Vanuatu: Visiting Ureparapara July 2012

Cruisers Wim and Annette report on their visit to one of Vanuatu’s least visited islands.

Published 12 years ago, updated 5 years ago

Vanuatu will undoubtedly be high on our all-time list of favourites and entering Ureparapara after a sleepless and stormy night is unique. It is the crater of a formerly very active volcano, the walls of which have partly caved in, creating an opening for the daring sailor-cruiser! For Google Earth: 13,32.5 S and 167,20.5 E.

Upon arrival, the chief of the village, Mr Nicholsson, came with flowers to welcome us and soon after us, some other boats came in. We had breakfast and slept for a while. There was a party that night, starting on Thetis and ending on Hako. There are nice people everywhere.

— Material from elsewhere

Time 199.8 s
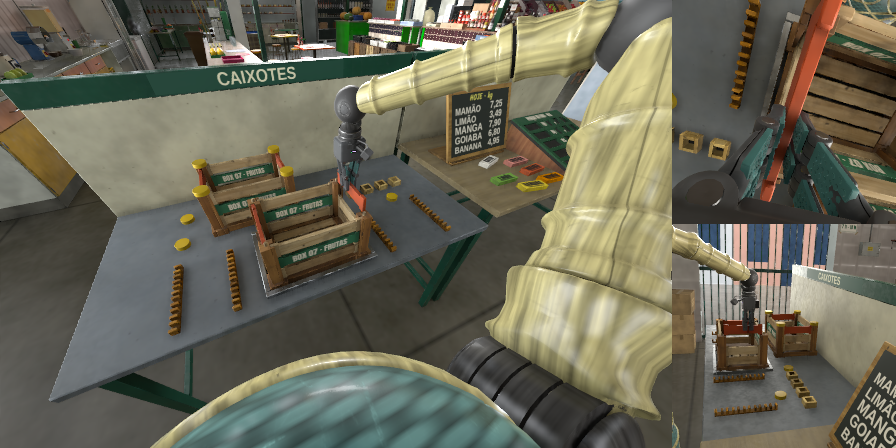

The weather forecast for the next five days promises increasing wind speeds, so we will stay. We don’t mind leaving in bad weather when the situation will improve while underway, but don’t like leaving when the weather will deteriorate! Chief Nicholson was having a big meeting to settle land disputes but found time the next day to proudly show us his village of 250 people. It is neat and well organized. He was excited about us bringing him a big tin of Nescafe and a telephone card. His wife Melody, who had made the flower garlands, also received some gifts.

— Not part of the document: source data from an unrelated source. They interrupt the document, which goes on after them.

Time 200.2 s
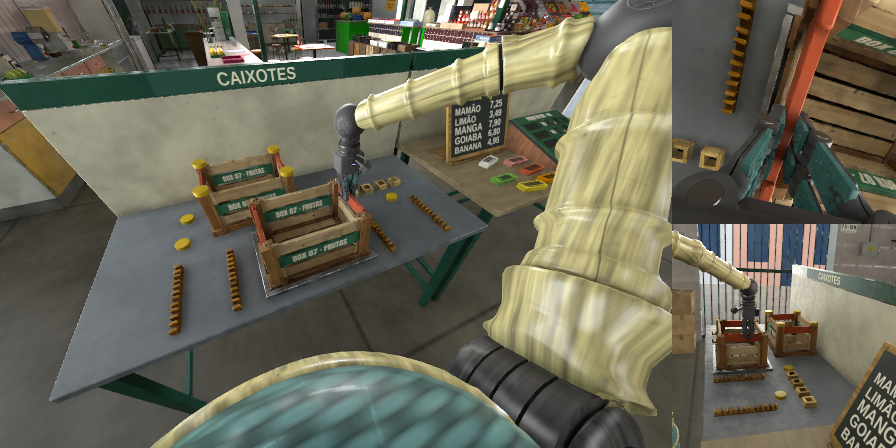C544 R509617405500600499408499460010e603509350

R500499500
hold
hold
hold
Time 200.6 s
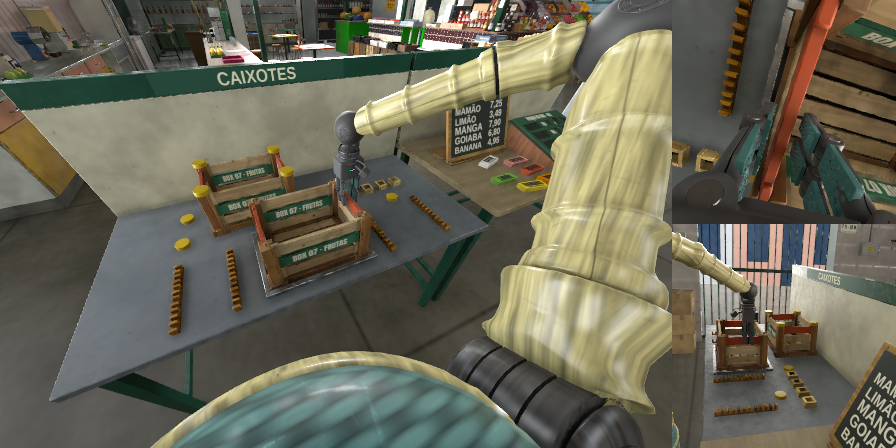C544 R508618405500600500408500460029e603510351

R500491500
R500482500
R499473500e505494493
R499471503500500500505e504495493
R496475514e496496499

We charged the chief’s house battery and telephone on board, brought some first aid items for Melody, who acts as the local nurse and also met with Selwyn, proud father of seven children and grandfather of 37 grandchildren. We had some nice walks along the beach, visited the gardens where they tend coconut palm trees and vegetables and waited for better weather. The weather deteriorated! I guess we will be here for another week. I never holed-up for so long!

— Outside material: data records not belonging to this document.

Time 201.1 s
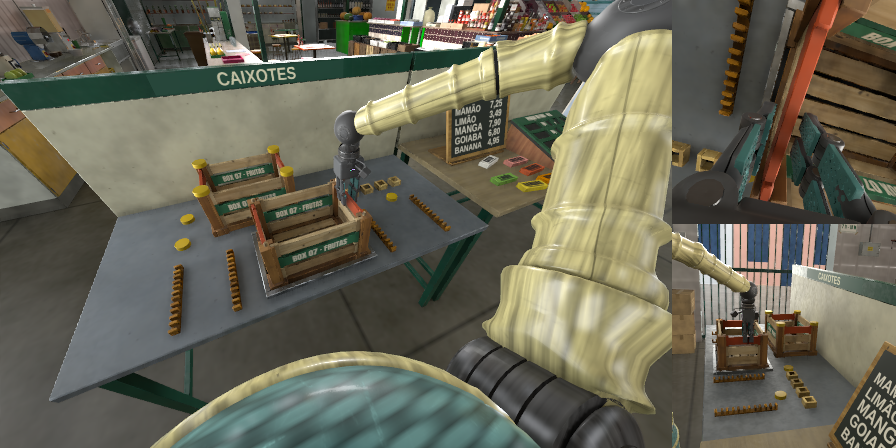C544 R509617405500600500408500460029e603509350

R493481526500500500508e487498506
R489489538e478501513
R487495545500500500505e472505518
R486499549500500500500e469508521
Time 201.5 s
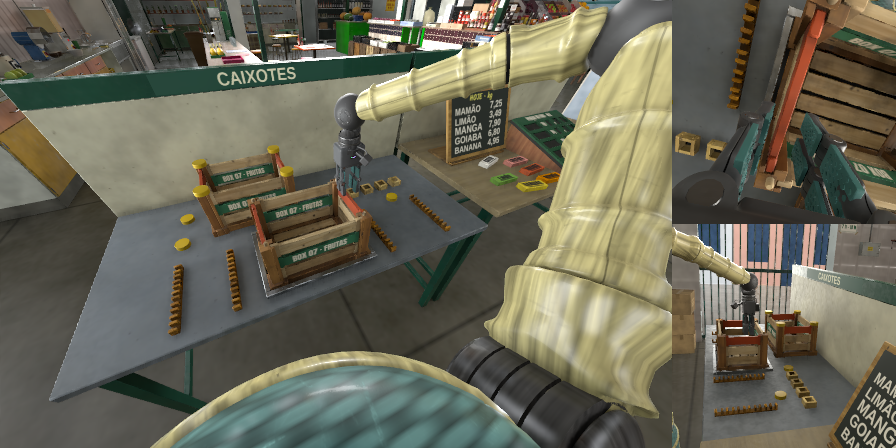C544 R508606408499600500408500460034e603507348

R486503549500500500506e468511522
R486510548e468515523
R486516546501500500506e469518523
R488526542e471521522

In the meantime, we were invited to have dinner with Chief’s family on Sunday night. It was interesting and the food was nice, but a bit bland. While talking about different cultures and what people eat, I mentioned a friend of mine who prefers hamburgers in McDonald’s and the Chief asked:” What is a McDonalds”? I then realized that we are indeed at the end of the world here in Ureparapara! (A few days later, he must have had the same thought when he was on board with us and I explained upon request that “this is an electrical toothbrush”.).

Some of the huts have solar panels and during the evening we see some lights and hear the custom drums. The chief is planning to have a festival on the 30th of July and the youths are practising. In the meantime, we introduced “Jeu de Boulles”, which was received well. Annette made a pair of curtains for Melody’s kitchen/dining place!

We left on Monday 16, with a better weather forecast than what we experienced. Not always pleasant and too fast for our planning en route to Rennell Island. An irritating noise which had hunted us for some time (because it hinted at a problem with the rudder shaft) proved to be a steering cable which was too slack. We became mechanics again at high sea! On the third moonless, but starry night (Venus and Jupiter are bright in the night sky) a fisherman tried to collide with us, full lights on, nobody awake! It was the first boat we have seen in ages and we were forced to take evasive action! Annette called me and we went on another course for a while. The same night something else happened: without us noticing it, one or two Bobbies decided to use our bimini and solar panels as a resting place. The next morning we found ample evidence that the day before had been good for fishing, although we only caught a five-kilogram Skipjack tuna. Because we were too early, we had to heave to during part of the fourth night.